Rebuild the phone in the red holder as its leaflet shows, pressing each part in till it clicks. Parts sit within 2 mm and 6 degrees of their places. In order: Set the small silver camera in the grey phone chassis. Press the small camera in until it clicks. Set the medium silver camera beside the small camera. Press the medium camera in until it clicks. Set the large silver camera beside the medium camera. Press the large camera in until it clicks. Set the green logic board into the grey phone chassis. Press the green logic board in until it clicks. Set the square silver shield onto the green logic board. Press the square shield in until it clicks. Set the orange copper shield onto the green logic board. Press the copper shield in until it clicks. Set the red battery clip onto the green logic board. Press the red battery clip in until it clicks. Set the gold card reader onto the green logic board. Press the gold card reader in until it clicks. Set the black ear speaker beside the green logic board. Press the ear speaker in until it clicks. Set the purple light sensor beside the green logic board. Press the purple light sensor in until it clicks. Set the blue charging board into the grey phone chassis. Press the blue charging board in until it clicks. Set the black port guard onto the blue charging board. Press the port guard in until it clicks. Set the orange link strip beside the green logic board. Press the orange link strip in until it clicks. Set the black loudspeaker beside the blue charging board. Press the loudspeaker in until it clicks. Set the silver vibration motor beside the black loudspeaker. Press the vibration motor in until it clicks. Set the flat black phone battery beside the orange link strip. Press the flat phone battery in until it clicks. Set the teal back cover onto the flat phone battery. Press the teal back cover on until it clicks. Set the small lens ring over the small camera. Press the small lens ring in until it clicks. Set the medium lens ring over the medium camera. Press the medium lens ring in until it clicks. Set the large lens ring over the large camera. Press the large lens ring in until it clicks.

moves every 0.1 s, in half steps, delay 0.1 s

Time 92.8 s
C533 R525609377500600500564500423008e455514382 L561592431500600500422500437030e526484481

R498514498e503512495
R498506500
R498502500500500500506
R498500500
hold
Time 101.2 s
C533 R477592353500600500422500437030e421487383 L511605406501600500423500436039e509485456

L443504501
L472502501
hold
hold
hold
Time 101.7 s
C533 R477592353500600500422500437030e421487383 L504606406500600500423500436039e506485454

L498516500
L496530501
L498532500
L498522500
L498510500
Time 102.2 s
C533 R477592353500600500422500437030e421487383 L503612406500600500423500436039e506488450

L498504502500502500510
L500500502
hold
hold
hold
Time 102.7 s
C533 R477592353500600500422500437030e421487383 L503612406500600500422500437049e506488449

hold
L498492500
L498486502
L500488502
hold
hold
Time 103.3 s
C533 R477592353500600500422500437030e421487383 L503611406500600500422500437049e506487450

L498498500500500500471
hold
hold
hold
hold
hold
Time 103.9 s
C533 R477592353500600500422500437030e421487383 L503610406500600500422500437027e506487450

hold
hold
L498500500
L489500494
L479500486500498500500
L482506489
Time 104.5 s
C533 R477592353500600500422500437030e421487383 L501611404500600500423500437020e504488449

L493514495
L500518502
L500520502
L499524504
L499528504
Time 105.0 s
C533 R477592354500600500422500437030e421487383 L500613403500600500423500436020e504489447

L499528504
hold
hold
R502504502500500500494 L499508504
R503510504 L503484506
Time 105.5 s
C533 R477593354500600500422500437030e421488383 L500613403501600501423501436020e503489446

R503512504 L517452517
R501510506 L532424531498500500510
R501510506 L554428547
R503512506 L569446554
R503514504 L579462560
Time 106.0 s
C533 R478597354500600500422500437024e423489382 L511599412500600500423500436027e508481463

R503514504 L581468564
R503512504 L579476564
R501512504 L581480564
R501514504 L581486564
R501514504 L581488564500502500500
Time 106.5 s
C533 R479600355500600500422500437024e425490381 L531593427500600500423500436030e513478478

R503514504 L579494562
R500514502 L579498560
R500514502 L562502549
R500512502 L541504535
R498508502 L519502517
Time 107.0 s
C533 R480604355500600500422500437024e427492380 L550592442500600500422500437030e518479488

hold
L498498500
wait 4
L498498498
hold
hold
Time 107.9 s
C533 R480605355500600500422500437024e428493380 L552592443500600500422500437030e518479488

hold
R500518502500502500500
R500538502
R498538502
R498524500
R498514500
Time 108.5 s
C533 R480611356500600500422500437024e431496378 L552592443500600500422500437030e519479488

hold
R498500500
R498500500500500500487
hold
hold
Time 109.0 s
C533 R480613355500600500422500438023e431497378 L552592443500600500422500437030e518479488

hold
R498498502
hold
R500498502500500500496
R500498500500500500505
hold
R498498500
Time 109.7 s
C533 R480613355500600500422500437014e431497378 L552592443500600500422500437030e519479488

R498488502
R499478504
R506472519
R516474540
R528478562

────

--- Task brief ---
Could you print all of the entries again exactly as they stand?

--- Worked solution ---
Rebuild the phone in the red holder as its leaflet shows, pressing each part in till it clicks. Parts sit within 2 mm and 6 degrees of their places. In order: Set the small silver camera in the grey phone chassis. Press the small camera in until it clicks. Set the medium silver camera beside the small camera. Press the medium camera in until it clicks. Set the large silver camera beside the medium camera. Press the large camera in until it clicks. Set the green logic board into the grey phone chassis. Press the green logic board in until it clicks. Set the square silver shield onto the green logic board. Press the square shield in until it clicks. Set the orange copper shield onto the green logic board. Press the copper shield in until it clicks. Set the red battery clip onto the green logic board. Press the red battery clip in until it clicks. Set the gold card reader onto the green logic board. Press the gold card reader in until it clicks. Set the black ear speaker beside the green logic board. Press the ear speaker in until it clicks. Set the purple light sensor beside the green logic board. Press the purple light sensor in until it clicks. Set the blue charging board into the grey phone chassis. Press the blue charging board in until it clicks. Set the black port guard onto the blue charging board. Press the port guard in until it clicks. Set the orange link strip beside the green logic board. Press the orange link strip in until it clicks. Set the black loudspeaker beside the blue charging board. Press the loudspeaker in until it clicks. Set the silver vibration motor beside the black loudspeaker. Press the vibration motor in until it clicks. Set the flat black phone battery beside the orange link strip. Press the flat phone battery in until it clicks. Set the teal back cover onto the flat phone battery. Press the teal back cover on until it clicks. Set the small lens ring over the small camera. Press the small lens ring in until it clicks. Set the medium lens ring over the medium camera. Press the medium lens ring in until it clicks. Set the large lens ring over the large camera. Press the large lens ring in until it clicks.

moves every 0.1 s, in half steps, delay 0.1 s

Time 92.8 s
C533 R525609377500600500564500423008e455514382 L561592431500600500422500437030e526484481

R498514498e503512495
R498506500
R498502500500500500506
R498500500
hold
Time 101.2 s
C533 R477592353500600500422500437030e421487383 L511605406501600500423500436039e509485456

L443504501
L472502501
hold
hold
hold
Time 101.7 s
C533 R477592353500600500422500437030e421487383 L504606406500600500423500436039e506485454

L498516500
L496530501
L498532500
L498522500
L498510500
Time 102.2 s
C533 R477592353500600500422500437030e421487383 L503612406500600500423500436039e506488450

L498504502500502500510
L500500502
hold
hold
hold
Time 102.7 s
C533 R477592353500600500422500437030e421487383 L503612406500600500422500437049e506488449

hold
L498492500
L498486502
L500488502
hold
hold
Time 103.3 s
C533 R477592353500600500422500437030e421487383 L503611406500600500422500437049e506487450

L498498500500500500471
hold
hold
hold
hold
hold
Time 103.9 s
C533 R477592353500600500422500437030e421487383 L503610406500600500422500437027e506487450

hold
hold
L498500500
L489500494
L479500486500498500500
L482506489
Time 104.5 s
C533 R477592353500600500422500437030e421487383 L501611404500600500423500437020e504488449

L493514495
L500518502
L500520502
L499524504
L499528504
Time 105.0 s
C533 R477592354500600500422500437030e421487383 L500613403500600500423500436020e504489447

L499528504
hold
hold
R502504502500500500494 L499508504
R503510504 L503484506
Time 105.5 s
C533 R477593354500600500422500437030e421488383 L500613403501600501423501436020e503489446

R503512504 L517452517
R501510506 L532424531498500500510
R501510506 L554428547
R503512506 L569446554
R503514504 L579462560
Time 106.0 s
C533 R478597354500600500422500437024e423489382 L511599412500600500423500436027e508481463

R503514504 L581468564
R503512504 L579476564
R501512504 L581480564
R501514504 L581486564
R501514504 L581488564500502500500
Time 106.5 s
C533 R479600355500600500422500437024e425490381 L531593427500600500423500436030e513478478

R503514504 L579494562
R500514502 L579498560
R500514502 L562502549
R500512502 L541504535
R498508502 L519502517
Time 107.0 s
C533 R480604355500600500422500437024e427492380 L550592442500600500422500437030e518479488

hold
L498498500
wait 4
L498498498
hold
hold
Time 107.9 s
C533 R480605355500600500422500437024e428493380 L552592443500600500422500437030e518479488

hold
R500518502500502500500
R500538502
R498538502
R498524500
R498514500
Time 108.5 s
C533 R480611356500600500422500437024e431496378 L552592443500600500422500437030e519479488

hold
R498500500
R498500500500500500487
hold
hold
Time 109.0 s
C533 R480613355500600500422500438023e431497378 L552592443500600500422500437030e518479488

hold
R498498502
hold
R500498502500500500496
R500498500500500500505
hold
R498498500
Time 109.7 s
C533 R480613355500600500422500437014e431497378 L552592443500600500422500437030e519479488

R498488502
R499478504
R506472519
R516474540
R528478562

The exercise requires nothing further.